Family Maths Games with Cards
A. Completing Number Sequences (from Reception/Kindergarten onwards)
From a standard 52-card deck, take only the 1–10 cards. Shuffle them and deal 10 cards to each player (2–3 players) or 6 cards (4–5 players). If the youngest player has an ace, they can start with laying this ace down. Otherwise, the player with an ace starts. If no player has an ace, the youngest player starts by taking a card from the pack. If it’s not an ace, then the next player takes a card from the pack, and so on.
Once there is an ace laid on the table, the next player can either put a 2 from the same suit next to the ace or put another ace. If none of these are possible, then they player takes a card from the pack. If they get a suitable card, they can lay it down. In the following, each player, at their turn, try to complete the sequence 1–10 in each suit.
The winner is the player who finishes their cards first.
Variants:
1- You can use the face cards to extend the sequences up to 13 by e.g. using post-its to write the numbers 11, 12, and 13.[1]
2- Start the game by taking out all aces and 10s (or 13s) and putting them on opposite sides of the table (the aces to the left of the youngest player, and the 10s/13s to their right). The youngest player starts. They can either complete from the left (first with a 2 and always in the right suit) or from the right (first with a 9/12 in the right suit).
3- Start the game by taking out a card (at random or of your choice) from each suit and place them on the table more or less at their correct final position (when the number lines are complete). The youngest player starts. They can complete each number line either from the left or from the right of the already placed card(s) in each suit. This will help children develop their ability to start counting forwards and backwards from any number.

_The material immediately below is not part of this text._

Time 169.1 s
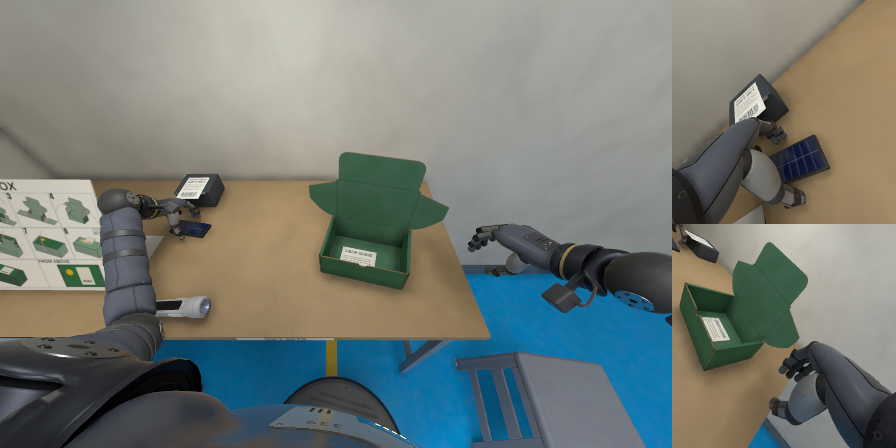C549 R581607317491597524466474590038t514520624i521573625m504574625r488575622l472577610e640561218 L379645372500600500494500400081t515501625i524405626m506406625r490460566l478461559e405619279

B1. Battle (from Reception/Kindergarten onwards)
Battle is a nice game to play with young children to help them familiarise with numbers and have them practice comparing numbers (see for instance here).
A variant is to introduce a point system instead of winning cards: when one wins, they gain as many points as their number is more than that of the other player (and there is no ‘battle’ when both cards are the same value). The number of points can be materialised by counters (any small objects will work, e.g. paper clips, dry beans…), or, with older children, by coins (for this, you need to have a collection of small coins), which gives children the opportunity to manipulate coins and understand that different coins have different values. When playing with younger children, you can start only with the number cards from 1 to 5 to not get too difficult subtractions. The players put aside the cards that have been already played and count the points when there are no more cards left. Show your child(ren) that it is easier to count counters by making piles of ten counters — and it will reinforce the concept of place value.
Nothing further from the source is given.